For the "seurat" and "sce" backends, the
live container object is passed as .source to Tier 2
functions, which then forward it to
.get_sample_matrix().
Caching System
tinydenseR includes an on-disk caching system for
per-cell mapping results (nearest landmark assignments, fuzzy graph
memberships). This avoids recomputing expensive cell-to-landmark
mappings when re-running downstream analyses.
The cache is managed through three user-facing functions:
# Show cache location and size
tdr_cache_info(tdr)
# Validate cache integrity
tdr_cache_validate(tdr)
# Remove orphaned cache files
tdr_cache_cleanup(tdr)Internal helpers (.tdr_cache_read(),
.tdr_cache_write(),
.tdr_cache_sweep_orphans()) handle the low-level read/write
operations and are not intended to be called directly by users.
Memory Management on HPC
When running tinydenseR on Linux HPC systems, the glibc
memory allocator may retain freed memory in the process address space
rather than returning it to the OS. This can cause the reported RSS
(Resident Set Size) to remain high even after R has freed its objects,
potentially triggering OOM kills by the job scheduler.

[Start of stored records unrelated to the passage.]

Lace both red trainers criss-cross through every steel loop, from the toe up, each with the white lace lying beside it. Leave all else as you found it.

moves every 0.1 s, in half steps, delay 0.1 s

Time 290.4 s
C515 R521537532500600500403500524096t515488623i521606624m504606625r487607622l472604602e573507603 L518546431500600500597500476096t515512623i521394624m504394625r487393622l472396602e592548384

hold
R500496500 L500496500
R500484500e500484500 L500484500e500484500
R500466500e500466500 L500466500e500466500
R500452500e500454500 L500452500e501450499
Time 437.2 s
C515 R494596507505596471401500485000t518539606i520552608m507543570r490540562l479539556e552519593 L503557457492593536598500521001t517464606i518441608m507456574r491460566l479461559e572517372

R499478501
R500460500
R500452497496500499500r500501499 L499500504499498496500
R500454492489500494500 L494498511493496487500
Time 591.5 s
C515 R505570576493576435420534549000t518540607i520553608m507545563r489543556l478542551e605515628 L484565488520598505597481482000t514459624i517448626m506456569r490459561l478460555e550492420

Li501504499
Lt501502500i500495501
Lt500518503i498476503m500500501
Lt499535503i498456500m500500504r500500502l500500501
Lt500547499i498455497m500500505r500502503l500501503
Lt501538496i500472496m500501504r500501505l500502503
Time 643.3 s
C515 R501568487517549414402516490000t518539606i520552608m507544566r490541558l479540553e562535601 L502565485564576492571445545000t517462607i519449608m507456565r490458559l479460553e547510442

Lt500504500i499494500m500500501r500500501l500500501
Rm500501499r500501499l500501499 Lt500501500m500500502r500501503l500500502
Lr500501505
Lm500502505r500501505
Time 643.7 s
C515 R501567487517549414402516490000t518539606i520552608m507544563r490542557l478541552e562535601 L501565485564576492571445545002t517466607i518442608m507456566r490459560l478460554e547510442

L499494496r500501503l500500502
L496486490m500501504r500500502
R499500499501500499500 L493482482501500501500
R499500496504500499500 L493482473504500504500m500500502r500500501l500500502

get.map() already minimises peak memory by excluding
large per-sample objects from its internal accumulator when on-disk
caching is enabled (the default). For additional defence-in-depth, add
the following to your ~/.Renviron or SLURM/PBS job script
before launching R:
These variables instruct glibc to use mmap() for
allocations larger than 4 KB. Unlike brk()-based
allocations, mmap() pages are returned to the OS
immediately on free(), keeping the process RSS close to
actual R memory usage.
No additional R code or packages are required — this is a user-side configuration that applies to any R session on Linux.